Rock Health has strategic partnerships spanning a broad spectrum of leading-edge collaborators in medicine, software development, telecommunications, venture capital and policy — channeling an unprecedented level of health care and development resources to seed-stage entrepreneurs.

Rock Health’s investors include Accel Partners, Mohr Davidow Ventures, Aberdare Ventures, New Enterprise Associates, the California HealthCare Foundation, Fenwick & West LLP, Microsoft HealthVault, Nike and Qualcomm. Rock Health is building an expansive network of medical partners, led by the Mayo Clinic and Cincinnati Children’s Hospital

Here is the press release updated 04/02/2011 

Techies' Rock Health Fund Is Ready to Roll

Frustrated by the many problems besetting health care, a number of big-name techies on Friday announced the opening of a tech incubator aimed at bringing the developer mentality to bear on the industry. 

The Rock Health Fund -- the brainchild of blogger Halle Tecco -- is accepting applications from startups offering tech-driven fixes to health care. 

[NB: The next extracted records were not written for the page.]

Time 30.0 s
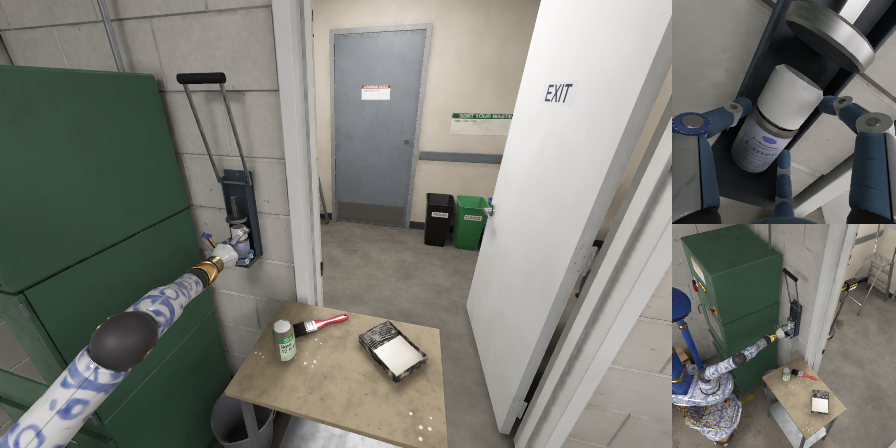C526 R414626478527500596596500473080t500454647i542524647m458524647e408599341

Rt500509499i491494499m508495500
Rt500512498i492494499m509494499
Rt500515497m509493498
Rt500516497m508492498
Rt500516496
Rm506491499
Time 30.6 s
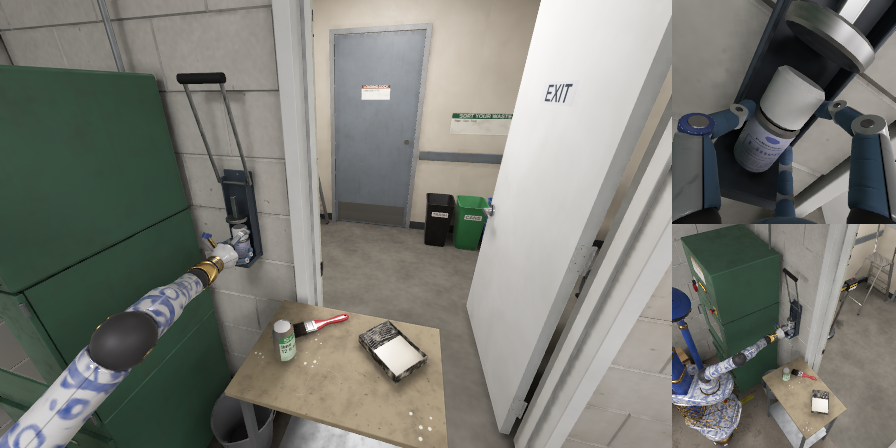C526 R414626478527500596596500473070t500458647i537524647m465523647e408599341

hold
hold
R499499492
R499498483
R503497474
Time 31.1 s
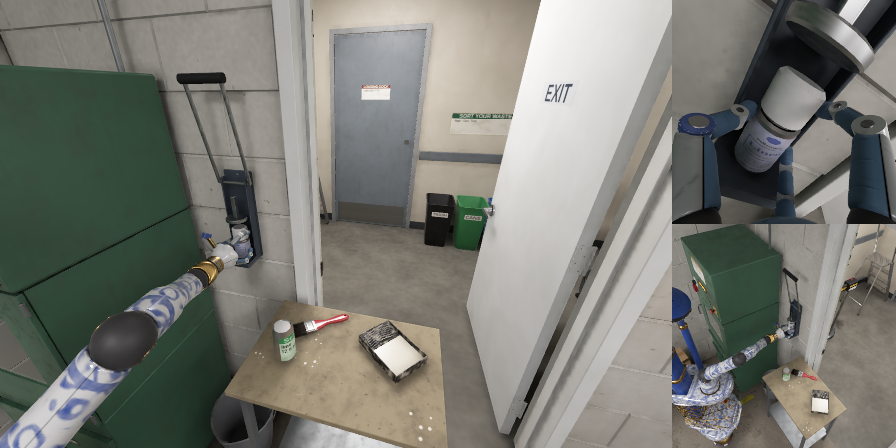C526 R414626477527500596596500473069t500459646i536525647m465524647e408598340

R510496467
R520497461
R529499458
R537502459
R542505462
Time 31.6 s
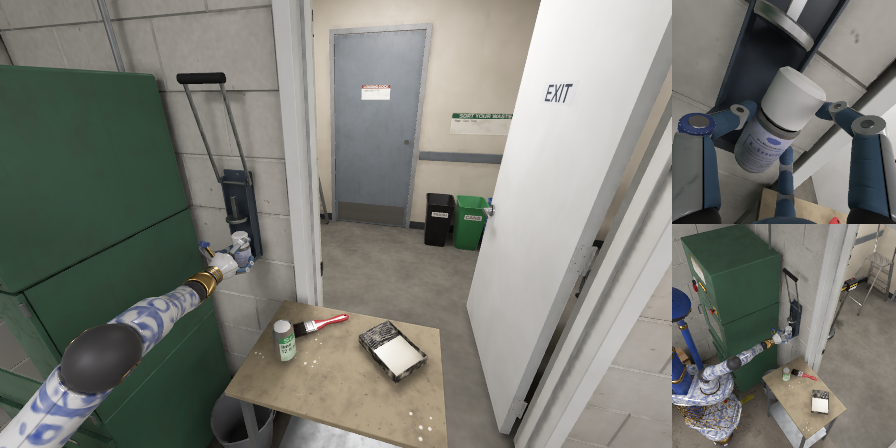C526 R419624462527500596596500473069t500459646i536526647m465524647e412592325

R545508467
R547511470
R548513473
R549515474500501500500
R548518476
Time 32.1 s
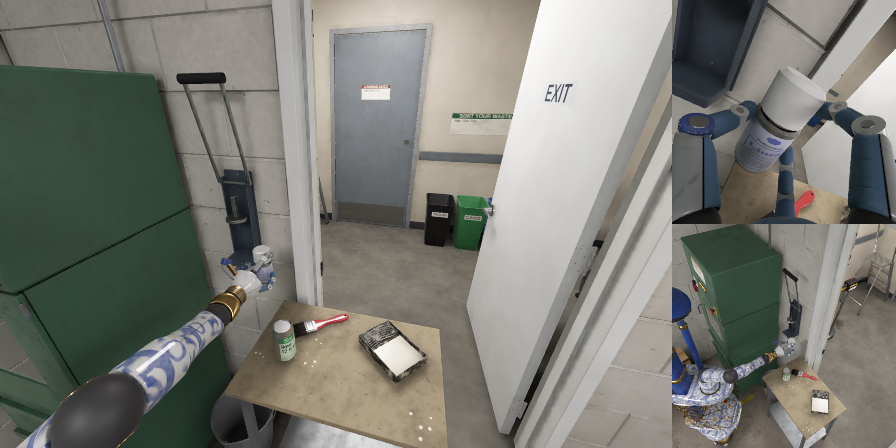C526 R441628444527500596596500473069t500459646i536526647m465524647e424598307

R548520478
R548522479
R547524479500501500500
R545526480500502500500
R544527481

The pitch: Build something useful, and your startup will get mentoring from folks at Accel Partners, Mohr Davidow Ventures, the Mayo Clinic, Microsoft, Twitter, Harvard Business School and more. 

Volunteer mentors already signed on for the project range from Linda Avey, co-founder of genomics firm 23andMe, to Charles Huang, co-inventor of Guitar Hero. They pledge to help promising entrepreneurs every step of the way -- even down to weekly dinners.

"We're creating an environment where entrepreneurs and developers from other sectors can approach problems in health care," said Tecco, who blogs for Forbes.com and the Huffington Post. Her new title at Rock Health is managing director.

Startups will receive a $20,000 stipend, plus free office space and access to Rock Health's medical partners and mentors. Rock Health does not take an equity stake in the startups chosen.

Tecco said the idea is modeled on tech incubators like Mountain View's Y-Combinator, with a key difference: Rock Health is incorporated as a nonprofit, and the venture capital firms backing the project aren't expecting a financial return. (Of course, if successful startups emerge from the incubator, those venture firms will be well-positioned to forge business relationships with them.) 

"Health care cries out for the creative and entrepreneurial talent that has flown so freely into social media," said Patrick Chung, a partner at New Enterprise Associates who calls Rock Health "a Petri dish that will propagate many interesting things."

Huang, who started Guitar Hero with his brother, sold it to Activision and watched it grow into one of the most popular video games in the world, said he's long been interested in ways to apply the principles of gaming to health. His reasoning: People are more likely to do things that are good for them if the activities are fun.

"If I took a bunch of kids out to a grass field and said, 'Let's do wind sprints,' they'd get tired and stop after 20 minutes," he said, "If I tell the same group, 'Let's play tag,' they'll run for an hour."

While he acknowledged that the entrepreneurs themselves might know "a lot more about diabetes or heart disease than I do, I feel like I can say, Let's make the interface more fun.”

Huang said a mutual friend at Accel Partners introduced him to Tecco, whose team will vet applicants and match them with appropriate mentors.

The first incubator "class" will begin in June and run for five months. Startups must be based in San Francisco or agree to relocate there, although organizers stress that applicants from all over the world are welcome.